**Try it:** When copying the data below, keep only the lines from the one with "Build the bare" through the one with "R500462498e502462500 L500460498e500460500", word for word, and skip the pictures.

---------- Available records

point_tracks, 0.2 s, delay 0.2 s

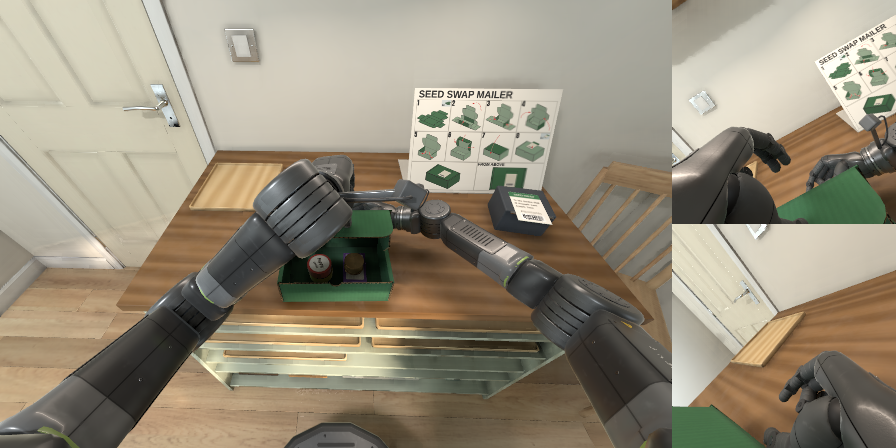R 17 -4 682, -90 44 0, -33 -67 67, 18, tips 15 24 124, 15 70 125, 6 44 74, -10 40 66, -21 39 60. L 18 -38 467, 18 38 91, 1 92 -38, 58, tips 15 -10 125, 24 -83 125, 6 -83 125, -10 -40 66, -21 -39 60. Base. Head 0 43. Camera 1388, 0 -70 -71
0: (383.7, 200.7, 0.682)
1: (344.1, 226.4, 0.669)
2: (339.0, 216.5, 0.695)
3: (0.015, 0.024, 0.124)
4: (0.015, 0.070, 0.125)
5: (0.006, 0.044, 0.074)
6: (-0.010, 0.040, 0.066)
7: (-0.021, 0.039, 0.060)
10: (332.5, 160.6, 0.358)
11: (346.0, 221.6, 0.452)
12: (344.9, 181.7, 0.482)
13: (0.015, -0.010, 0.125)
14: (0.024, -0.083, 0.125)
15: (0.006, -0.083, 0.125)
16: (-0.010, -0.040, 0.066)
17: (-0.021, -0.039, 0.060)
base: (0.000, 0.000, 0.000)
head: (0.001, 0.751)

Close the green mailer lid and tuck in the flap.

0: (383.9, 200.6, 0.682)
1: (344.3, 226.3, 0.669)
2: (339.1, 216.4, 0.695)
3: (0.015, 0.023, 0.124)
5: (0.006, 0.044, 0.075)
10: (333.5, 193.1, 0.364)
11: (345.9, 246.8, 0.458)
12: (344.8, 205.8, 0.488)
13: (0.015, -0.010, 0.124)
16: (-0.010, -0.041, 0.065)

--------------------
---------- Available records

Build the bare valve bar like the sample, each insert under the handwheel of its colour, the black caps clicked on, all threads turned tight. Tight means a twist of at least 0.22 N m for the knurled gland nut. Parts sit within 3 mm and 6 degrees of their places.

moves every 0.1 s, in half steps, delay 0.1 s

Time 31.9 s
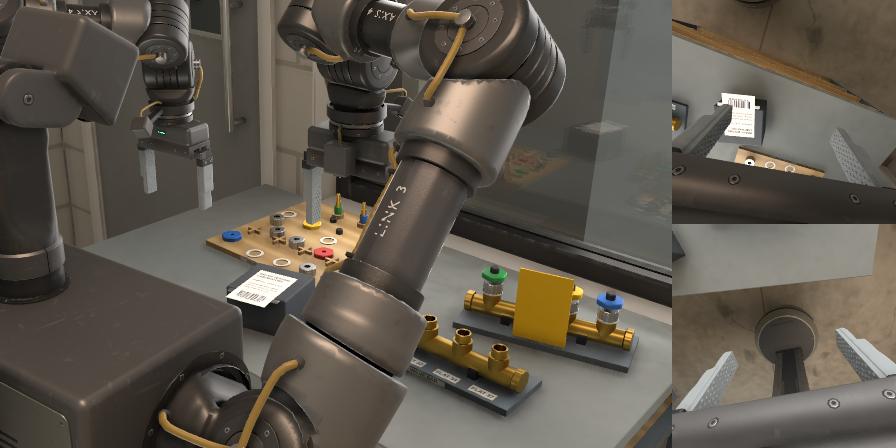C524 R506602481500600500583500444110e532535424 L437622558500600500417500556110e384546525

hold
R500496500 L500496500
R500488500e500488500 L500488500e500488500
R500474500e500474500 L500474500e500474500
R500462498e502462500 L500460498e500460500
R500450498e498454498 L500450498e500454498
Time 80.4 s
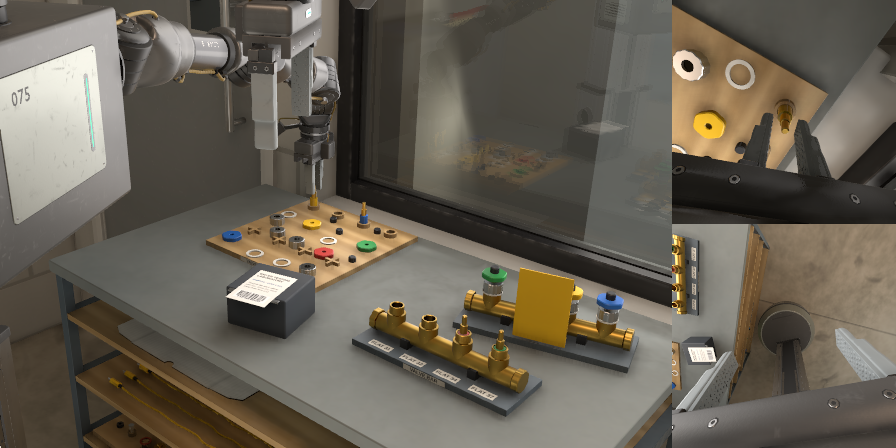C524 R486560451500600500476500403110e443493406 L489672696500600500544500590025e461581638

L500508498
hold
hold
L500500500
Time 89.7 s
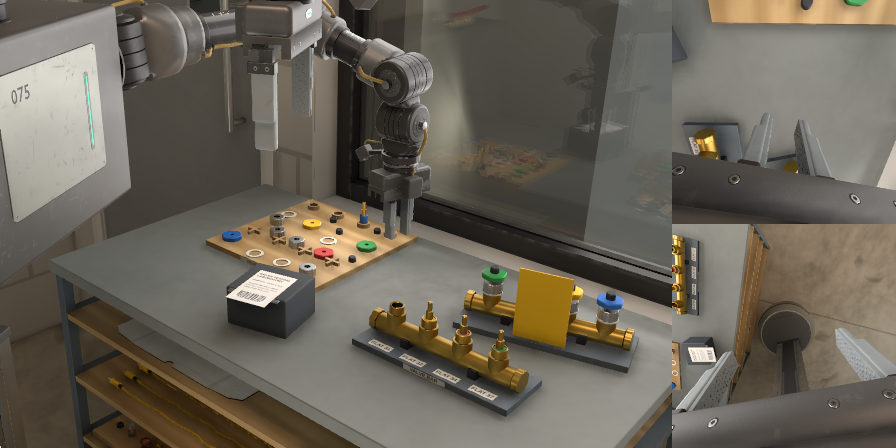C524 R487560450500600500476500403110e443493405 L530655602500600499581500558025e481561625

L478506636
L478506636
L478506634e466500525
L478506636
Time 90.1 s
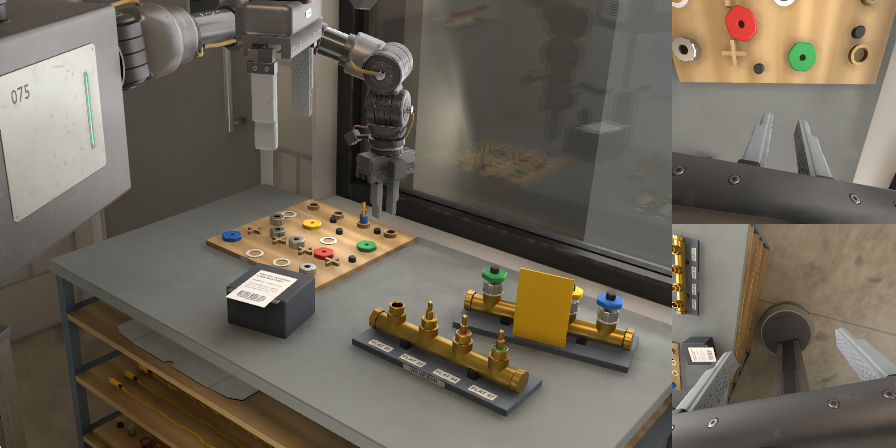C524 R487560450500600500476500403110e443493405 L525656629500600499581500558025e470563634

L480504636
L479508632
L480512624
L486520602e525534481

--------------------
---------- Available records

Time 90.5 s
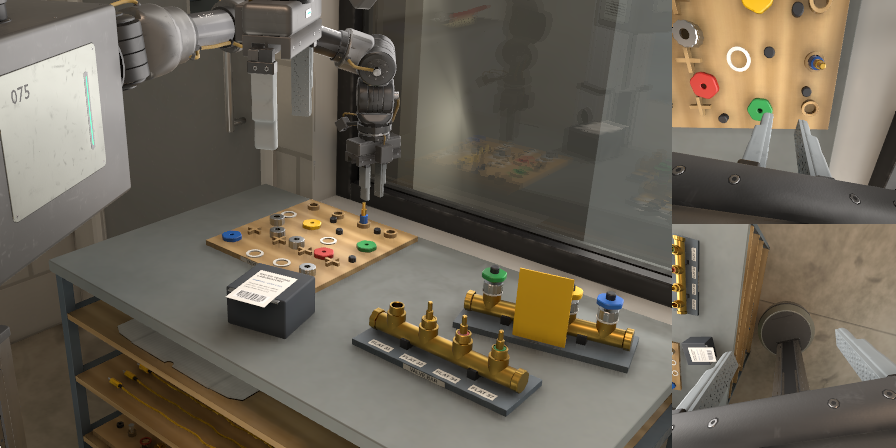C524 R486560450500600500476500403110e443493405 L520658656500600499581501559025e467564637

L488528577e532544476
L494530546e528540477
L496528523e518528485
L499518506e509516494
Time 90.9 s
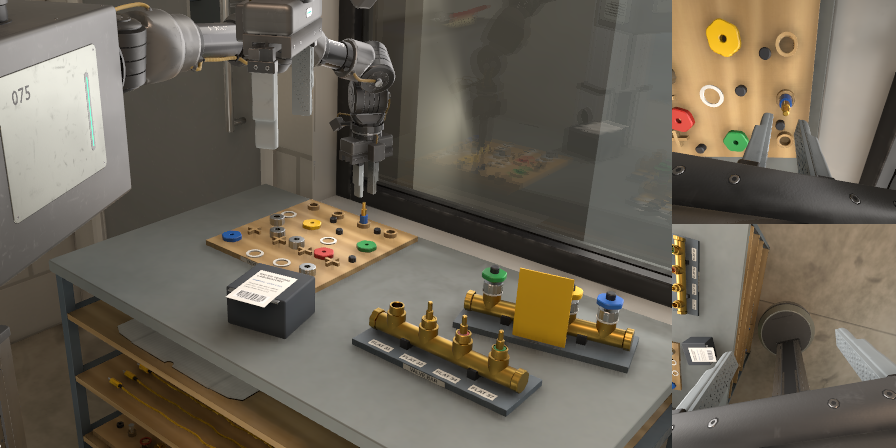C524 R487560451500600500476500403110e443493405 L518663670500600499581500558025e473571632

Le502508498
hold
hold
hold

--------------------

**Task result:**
Build the bare valve bar like the sample, each insert under the handwheel of its colour, the black caps clicked on, all threads turned tight. Tight means a twist of at least 0.22 N m for the knurled gland nut. Parts sit within 3 mm and 6 degrees of their places.

moves every 0.1 s, in half steps, delay 0.1 s

Time 31.9 s
C524 R506602481500600500583500444110e532535424 L437622558500600500417500556110e384546525

hold
R500496500 L500496500
R500488500e500488500 L500488500e500488500
R500474500e500474500 L500474500e500474500
R500462498e502462500 L500460498e500460500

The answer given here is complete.